На этот раз, когда Глеб вернулся из маршрута, на зимовке был гость. Он сидел за столом и пил чай. Глаза его искрились и блестели. Он держал блюдце в одной руке, а другой выразительным жестом помогал собеседнику понять всю красоту и сложность излагаемых им мыслей.

– Вы рассудите, Вера Григорьевна, – говорил он сидевшей возле Вере, – до чего здесь темный народ, вот, например, подохнет корова от вздутия брюха, так они считают, что это в нее вселился нечистый дух, не понимают того, что это физиология и железы внутренней секреции. Темнота.

Его лицо лоснилось от пота, заметно было, что он уже пропустил стаканчик, и не один, и что он умеет и любит это делать.

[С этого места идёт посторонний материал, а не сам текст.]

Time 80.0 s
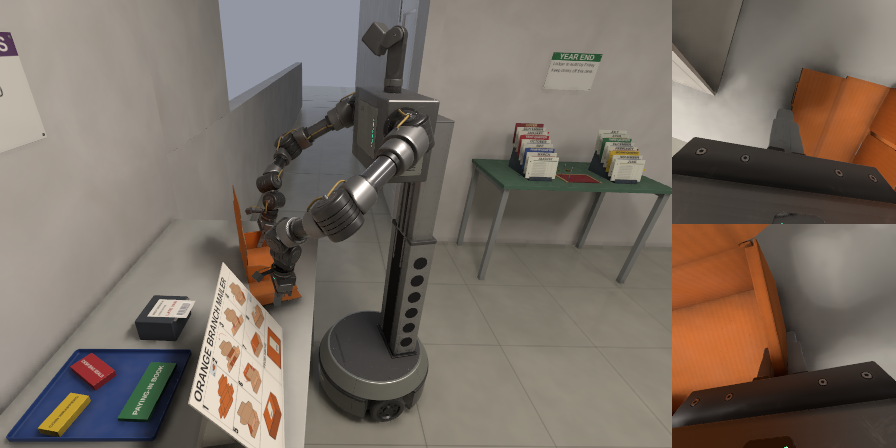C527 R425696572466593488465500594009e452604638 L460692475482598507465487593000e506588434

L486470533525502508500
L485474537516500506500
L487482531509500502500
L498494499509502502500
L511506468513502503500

О нем говорили, что он выпивает весь казенный спирт. А казенного спирта у него бывало порядочно, так как вот уже много лет работал он ветеринарным фельдшером. Анатолий Кузьмич был вообще фигурой довольно оригинальной. До революции он служил солдатом в погранотряде, исполняя обязанности кузнеца и санитара при ветфельдшере. Во время революции и после нее он не покинул избранной им специальности и долгие годы продолжал действовать в том же духе, уже являясь штатским человеком. При этом он себя первоначально повысил до ветеринарного фельдшера, а через некоторое время и до ветеринарного врача, хотя уровень знаний у него не возрос от зубрежки каких-либо книг. Когда его вызвали в милицию и спросили, почему это он уже стал ветеринарным врачом, он сказал, что быстро растет «по знаниям из опыта», а теперь уже любого ветеринарного врача может поразить своими знаниями, что пусть начальник милиции назначит комиссию и пусть эта комиссия его проэкзаменует и выдаст ему диплом врача. Начальник милиции комиссию собирать отказался, но впредь сказал, чтобы он или ехал учиться в институт, или оставался бы ветеринарным фельдшером. На этом и согласились.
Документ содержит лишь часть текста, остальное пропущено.